Minnesota's Democratic and Republican U.S. Senate candidates raised several million dollars during the second quarter of the year. Incumbent DFLer Paul Wellstone took in nearly $2 million, Republican challenger Norm Coleman gathered more than $1.7 million. Both campaigns say they're pleased with the pace of their fundraising. Coleman says he needs all the money he can get to keep up with Wellstone. Wellstone says his fundraising is more appropriate than Coleman's because he says most of his money is coming from relatively small contributions.

According to news releases issued by the Wellstone and Coleman campaigns, Wellstone ended the second quarter with about $2.5 million on hand. On June 30 Coleman had $1.8 million in his campaign war chest, trimming what had been Wellstone's almost $1 million lead at the end of the first quarter to about $700,000.

So far, Wellstone has raised about $7.5 million in the campaign; Coleman has brought in $5.5 million.

Other than the cash on hand and campaign contribution running total, Coleman released no specifics about his second-quarter fundraising and spending.

According to summary information in Wellstone's Federal Election Commission report, about $165,000 of the almost $2 million he raised in the second quarter came from political action committees. The report synopsis also shows Wellstone spent more than $2 million during the second quarter.

Wellstone says he's pleased with the progress his campaign has made in attracting contributions, particularly because he's getting relatively small amounts from a very large number of people. In all, more than 80,000 people have sent money to help Wellstone.

"Much more of mine comes from smaller contributors -- comes from regular people. That's the way it should be. This may be unusual. I'm not sure that many people in any Senate race in the country raise money this way, but I think... if you have to raise it, in the absence of having a much better system of financing, this is the way to do it," Wellstone said.

Wellstone says his approach to fundraising leaves him broadly accountable to voters, and he criticizes the Coleman campaign for relying on fewer people to make much larger contributions.

"I just simply don't represent the top one percent or all those big economic interests. I represent the majority of people in the state and therefore that's what our fundraising reflects," according to Wellstone.

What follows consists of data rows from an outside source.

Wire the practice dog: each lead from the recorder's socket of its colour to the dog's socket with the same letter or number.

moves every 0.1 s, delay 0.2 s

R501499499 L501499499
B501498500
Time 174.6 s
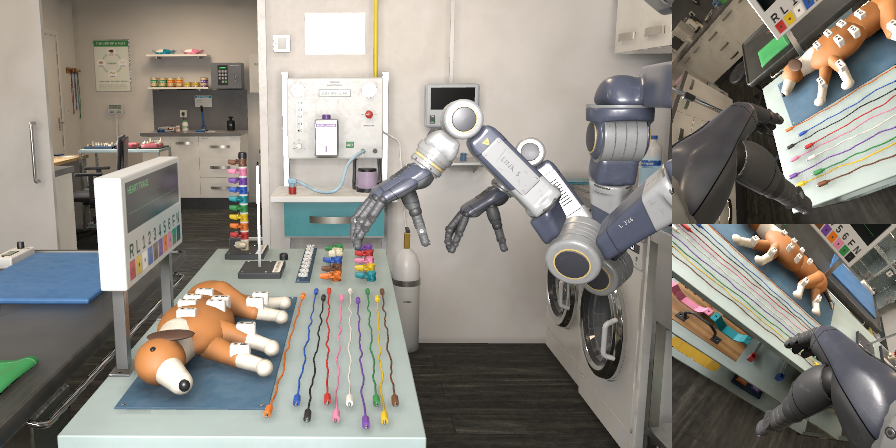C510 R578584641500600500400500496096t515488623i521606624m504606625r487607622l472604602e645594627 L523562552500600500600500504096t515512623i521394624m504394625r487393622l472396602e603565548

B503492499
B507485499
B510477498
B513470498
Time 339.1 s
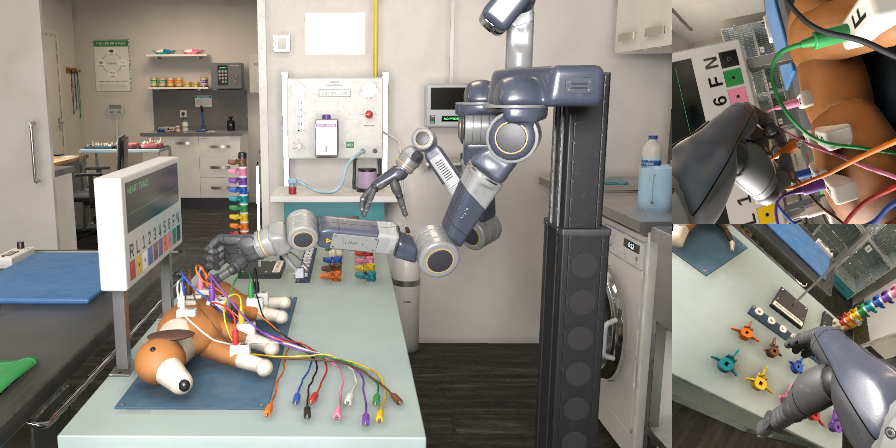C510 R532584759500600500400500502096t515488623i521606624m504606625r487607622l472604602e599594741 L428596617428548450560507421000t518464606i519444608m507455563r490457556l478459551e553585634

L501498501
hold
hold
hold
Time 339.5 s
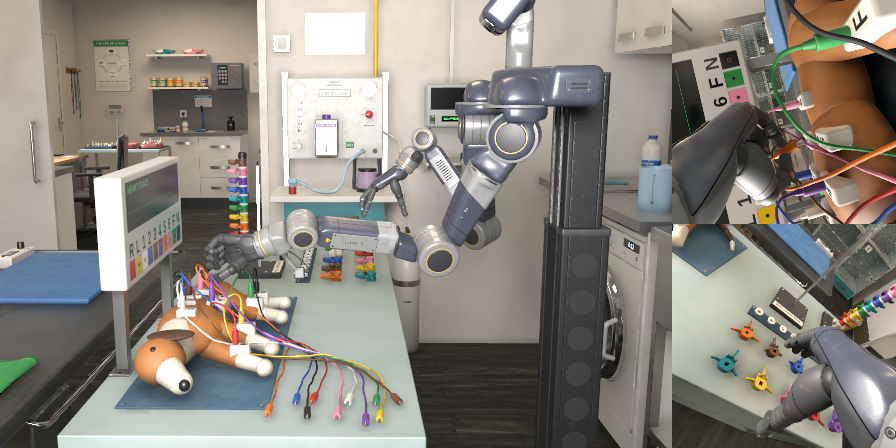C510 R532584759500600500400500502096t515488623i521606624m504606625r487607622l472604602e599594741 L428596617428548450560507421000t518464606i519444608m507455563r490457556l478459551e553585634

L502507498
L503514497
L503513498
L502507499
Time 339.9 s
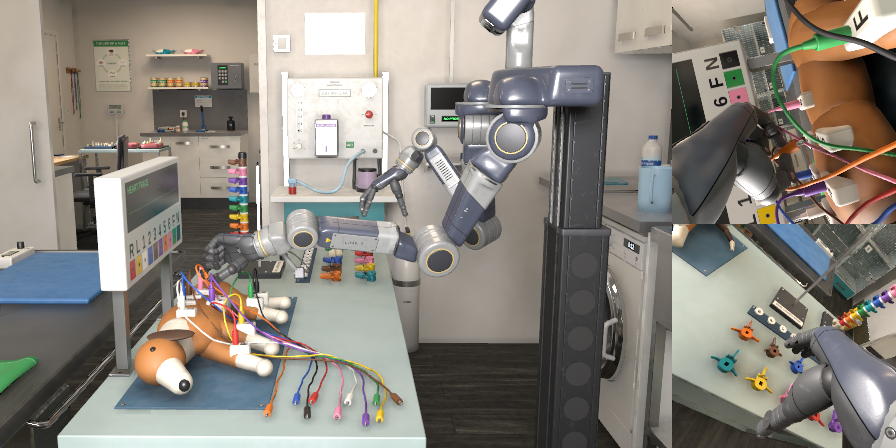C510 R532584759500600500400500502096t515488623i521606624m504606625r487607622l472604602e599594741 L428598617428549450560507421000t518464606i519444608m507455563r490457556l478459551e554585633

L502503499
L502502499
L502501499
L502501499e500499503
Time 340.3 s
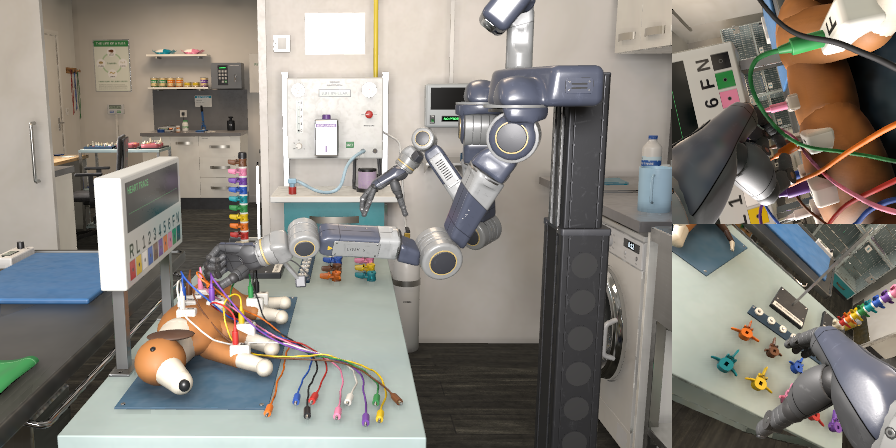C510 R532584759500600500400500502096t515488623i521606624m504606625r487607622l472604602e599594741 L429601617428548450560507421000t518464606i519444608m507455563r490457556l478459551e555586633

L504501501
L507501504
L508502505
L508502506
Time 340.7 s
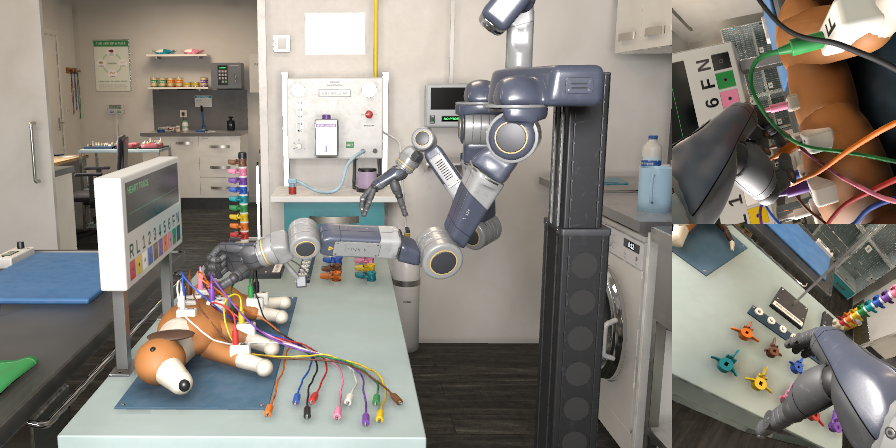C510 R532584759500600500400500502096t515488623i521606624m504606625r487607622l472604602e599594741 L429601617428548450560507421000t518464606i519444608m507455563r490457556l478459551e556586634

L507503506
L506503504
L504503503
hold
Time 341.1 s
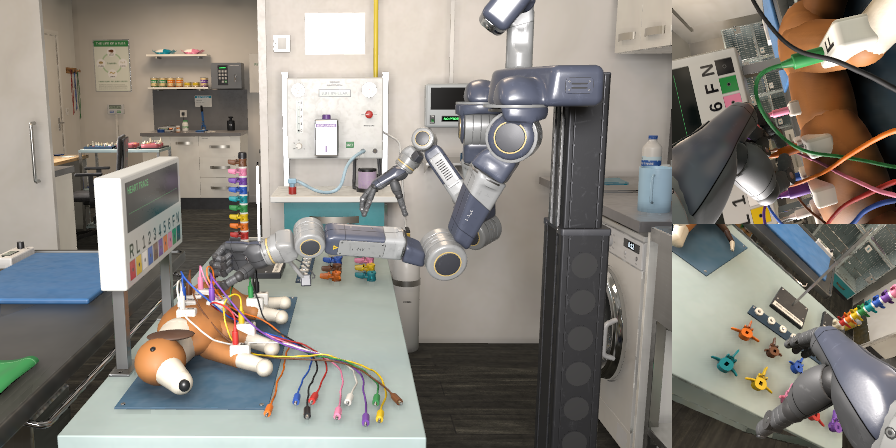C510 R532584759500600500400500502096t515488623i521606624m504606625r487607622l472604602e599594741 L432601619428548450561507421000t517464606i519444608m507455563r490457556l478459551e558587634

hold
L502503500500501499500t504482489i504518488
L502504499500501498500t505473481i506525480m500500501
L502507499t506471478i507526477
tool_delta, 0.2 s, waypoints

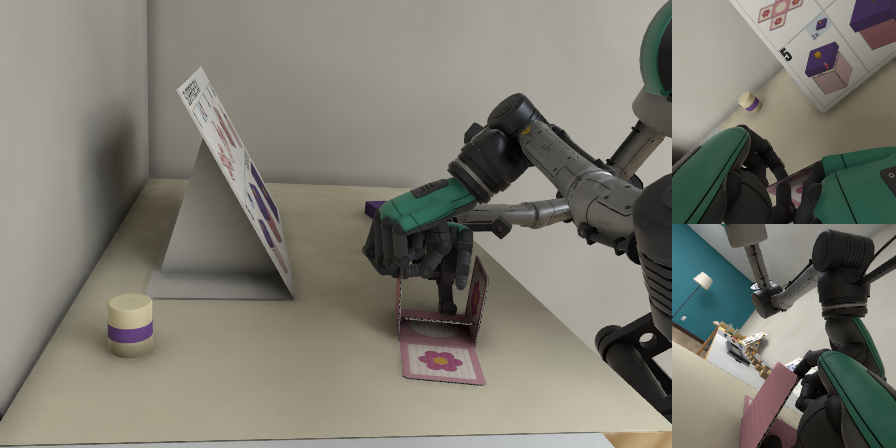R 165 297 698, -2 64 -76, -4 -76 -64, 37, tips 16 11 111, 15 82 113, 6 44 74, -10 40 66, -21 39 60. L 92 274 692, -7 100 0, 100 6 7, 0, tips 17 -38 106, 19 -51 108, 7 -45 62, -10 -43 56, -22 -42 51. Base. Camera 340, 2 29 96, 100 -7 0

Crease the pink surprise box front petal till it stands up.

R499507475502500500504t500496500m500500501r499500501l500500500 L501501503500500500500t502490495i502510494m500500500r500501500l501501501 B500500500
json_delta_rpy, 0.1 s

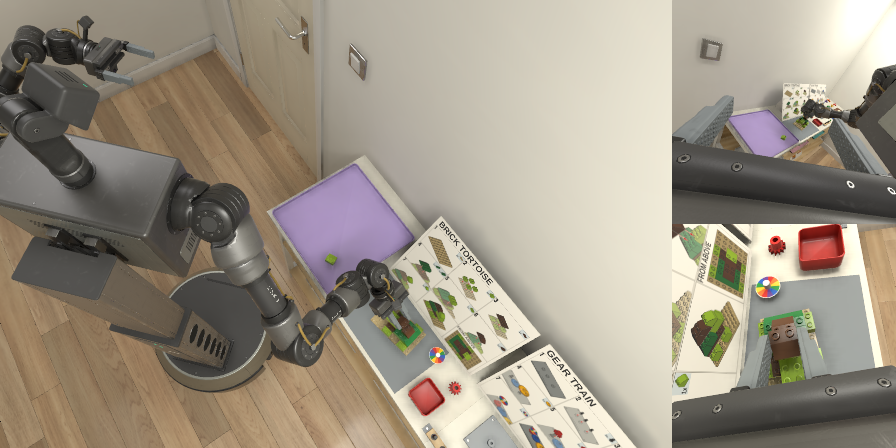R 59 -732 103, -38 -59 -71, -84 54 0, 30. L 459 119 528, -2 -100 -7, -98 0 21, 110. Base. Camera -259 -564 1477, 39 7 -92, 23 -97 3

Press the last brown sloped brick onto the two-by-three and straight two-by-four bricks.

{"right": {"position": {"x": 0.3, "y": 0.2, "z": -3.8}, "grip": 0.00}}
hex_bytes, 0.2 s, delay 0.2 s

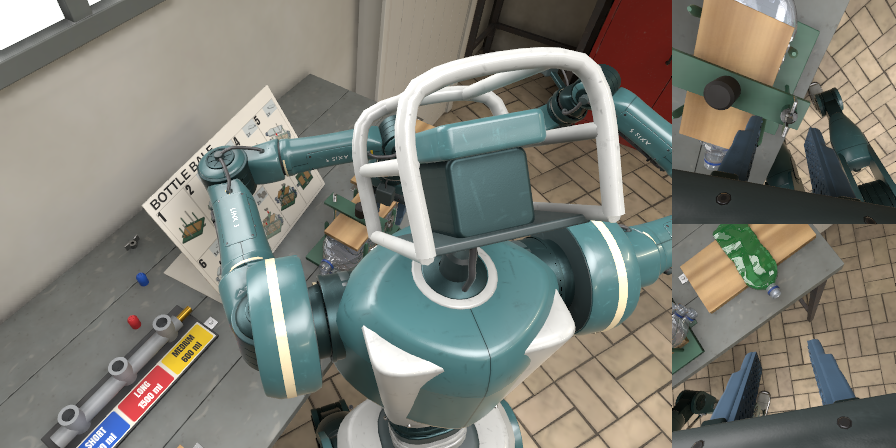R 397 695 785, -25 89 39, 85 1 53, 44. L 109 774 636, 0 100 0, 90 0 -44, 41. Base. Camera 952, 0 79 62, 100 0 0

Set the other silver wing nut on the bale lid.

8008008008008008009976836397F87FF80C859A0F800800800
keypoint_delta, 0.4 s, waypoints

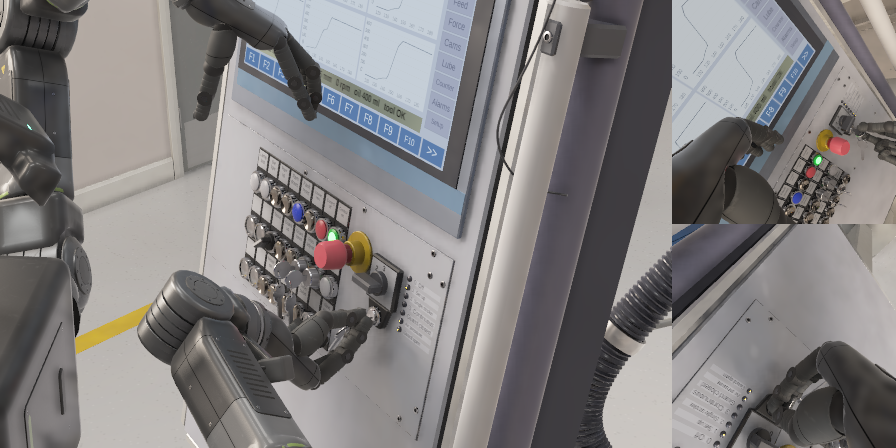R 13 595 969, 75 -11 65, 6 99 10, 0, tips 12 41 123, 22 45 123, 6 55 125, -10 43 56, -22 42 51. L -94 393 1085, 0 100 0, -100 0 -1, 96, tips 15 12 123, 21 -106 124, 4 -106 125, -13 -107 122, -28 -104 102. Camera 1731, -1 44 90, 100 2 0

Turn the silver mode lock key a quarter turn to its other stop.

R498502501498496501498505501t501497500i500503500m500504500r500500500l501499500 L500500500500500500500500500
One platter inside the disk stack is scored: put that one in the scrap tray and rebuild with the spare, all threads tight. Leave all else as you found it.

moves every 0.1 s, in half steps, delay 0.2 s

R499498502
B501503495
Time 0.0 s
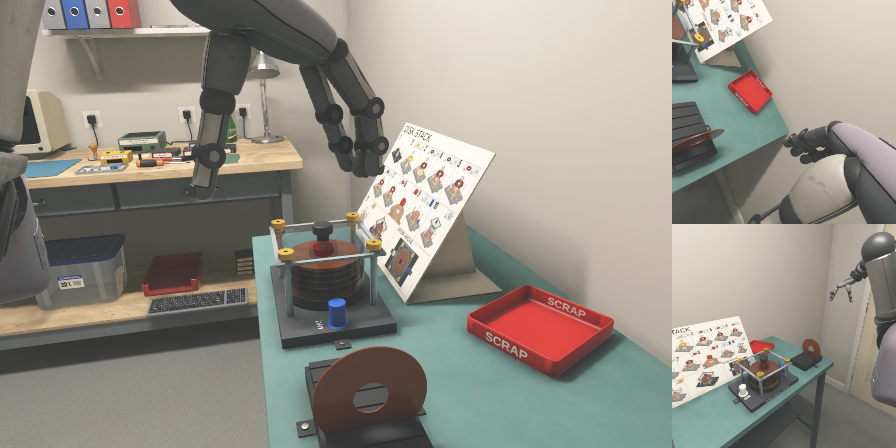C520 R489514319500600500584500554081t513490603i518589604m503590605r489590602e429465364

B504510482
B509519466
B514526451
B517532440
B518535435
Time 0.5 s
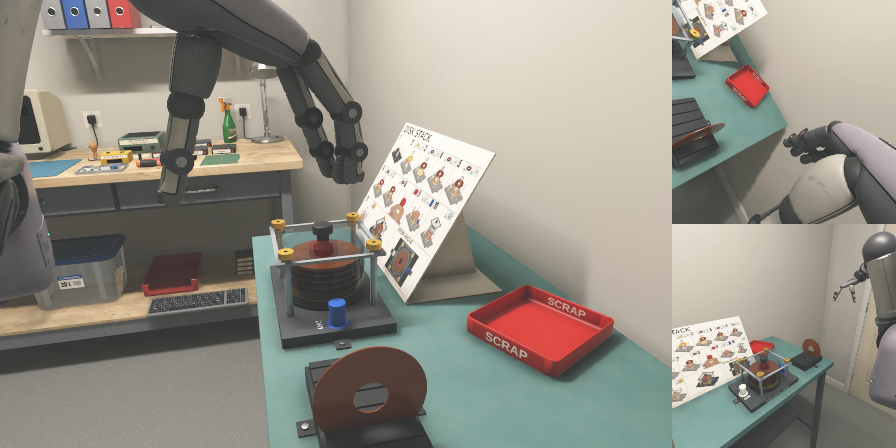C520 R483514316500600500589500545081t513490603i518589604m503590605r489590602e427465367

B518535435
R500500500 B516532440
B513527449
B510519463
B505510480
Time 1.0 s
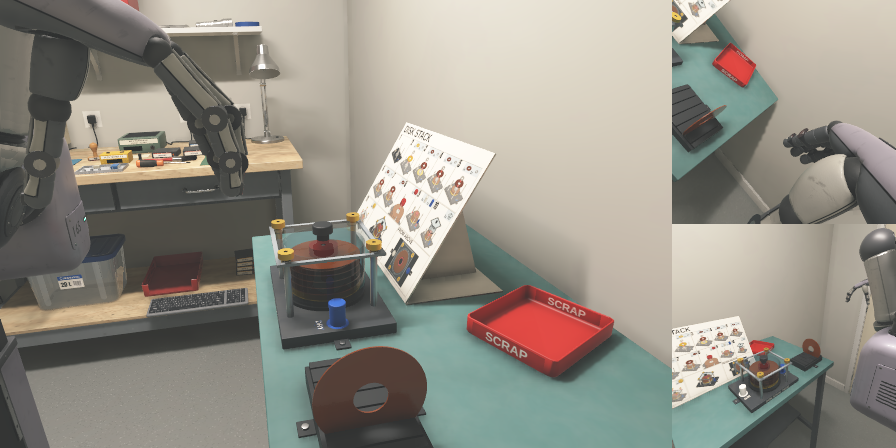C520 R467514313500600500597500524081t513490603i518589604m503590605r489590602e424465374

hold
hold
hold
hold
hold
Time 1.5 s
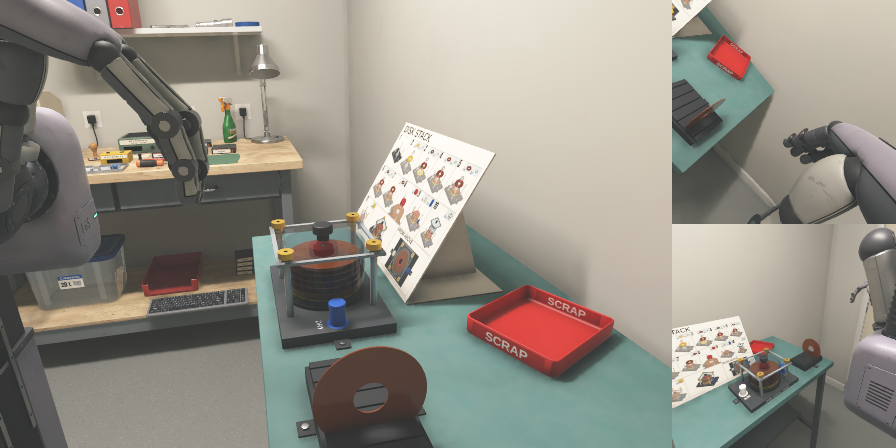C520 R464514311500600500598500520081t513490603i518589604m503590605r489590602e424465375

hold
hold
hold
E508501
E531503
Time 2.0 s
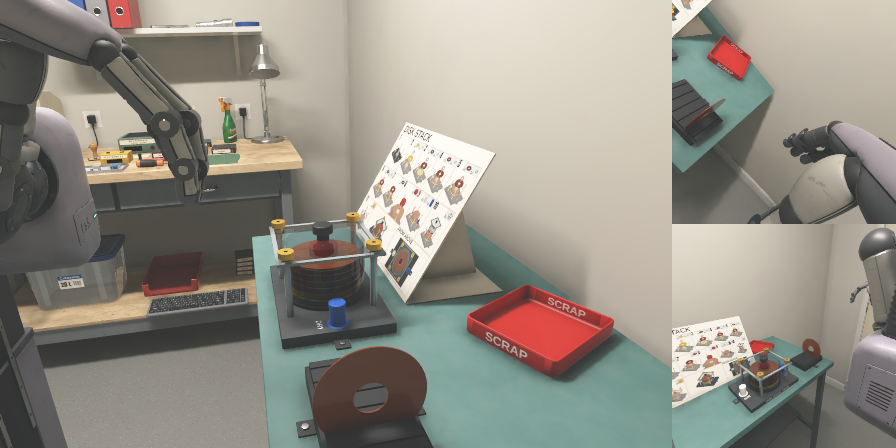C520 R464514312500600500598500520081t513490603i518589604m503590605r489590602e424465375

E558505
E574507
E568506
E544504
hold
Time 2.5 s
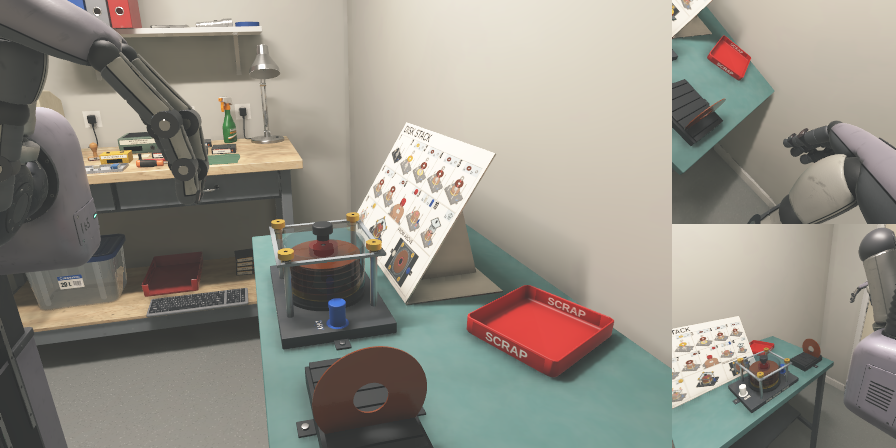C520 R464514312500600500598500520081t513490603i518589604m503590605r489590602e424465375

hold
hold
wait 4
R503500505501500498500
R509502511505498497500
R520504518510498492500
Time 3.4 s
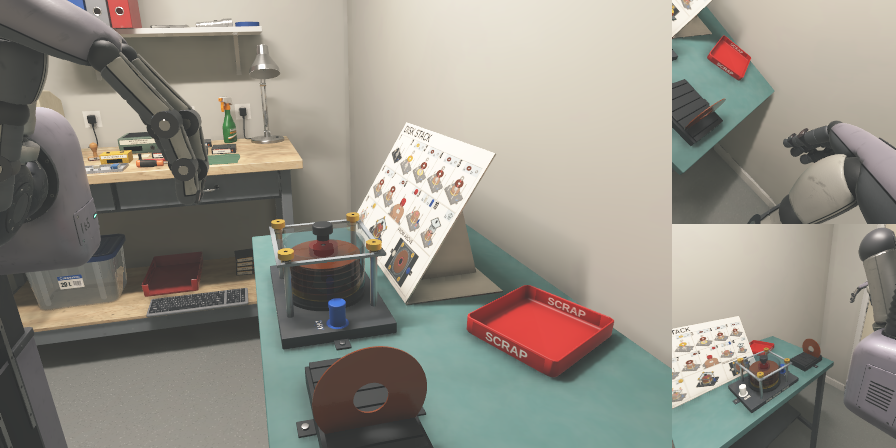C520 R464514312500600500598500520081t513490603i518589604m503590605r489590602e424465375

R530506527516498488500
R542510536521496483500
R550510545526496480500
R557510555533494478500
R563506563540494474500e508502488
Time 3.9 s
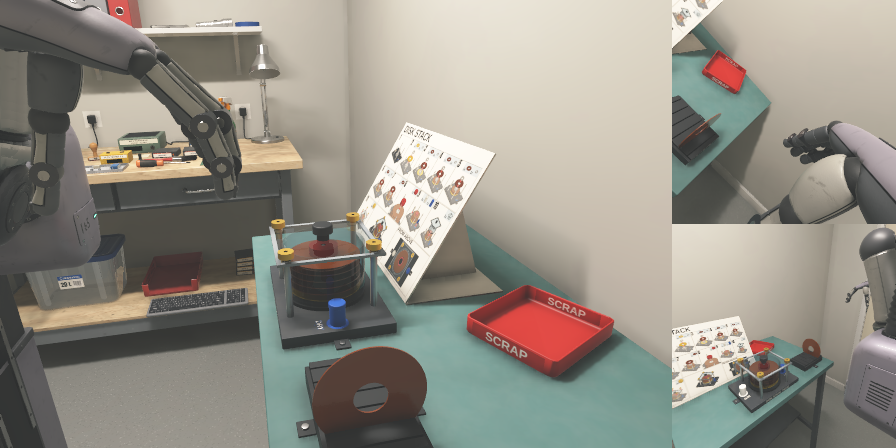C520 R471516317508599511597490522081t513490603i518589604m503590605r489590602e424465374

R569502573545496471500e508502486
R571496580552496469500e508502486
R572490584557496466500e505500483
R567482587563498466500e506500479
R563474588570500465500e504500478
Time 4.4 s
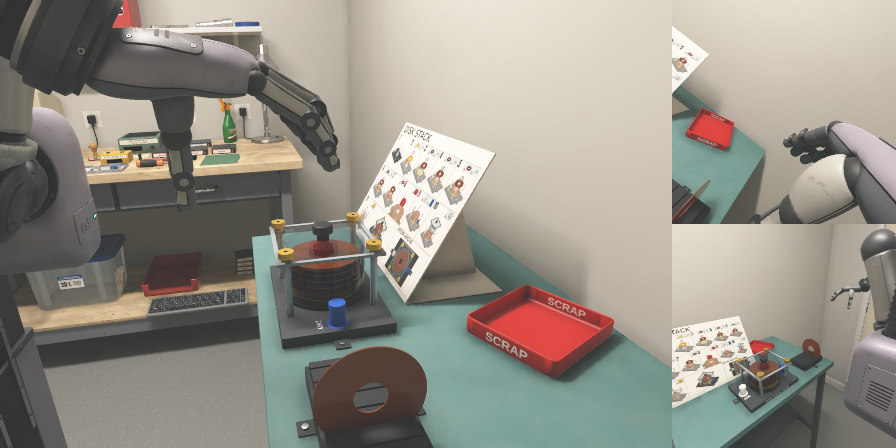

Much more information about the Wellstone's and Coleman's second quarter fund raising will become available through the FEC in the coming weeks.

Although Coleman provided no information about the source of his contributions, he says he's doing what he has to to stay competitive.

"Our goal is to simply not get overwhelmed by the money that Sen. Wellstone raises," Coleman said.

Coleman says taken a whole, there is little purity in the money going into the effort to re-elect Wellstone. Coleman cites soft money and independent expenditures, such as the recently aired Sierra Club television commercials (Listen).

"He's got to look in the mirror," said Coleman. "He has spent over $1 million of big corporate dollars from ads that have been financed by the Democratic Senatorial Campaign Committee. That's big pharmacy, that's big oil and that's WorldCom and all those folks have poured hundreds of thousands of dollars into the national party, and Wellstone has essentially run his campaign -- a big chunk of it -- with that money."

The Minnesota Independence Party's endorsed candidate for Senate, Jim Moore, says he raised no money during the second quarter and is only now beginning to take contributions.

Ed McGaa, the Green Party Senate candidate, did not return telephone inquiries into his second quarter fundraising.

For months, political analysts have predicted spending in the Senate race could top $20 million.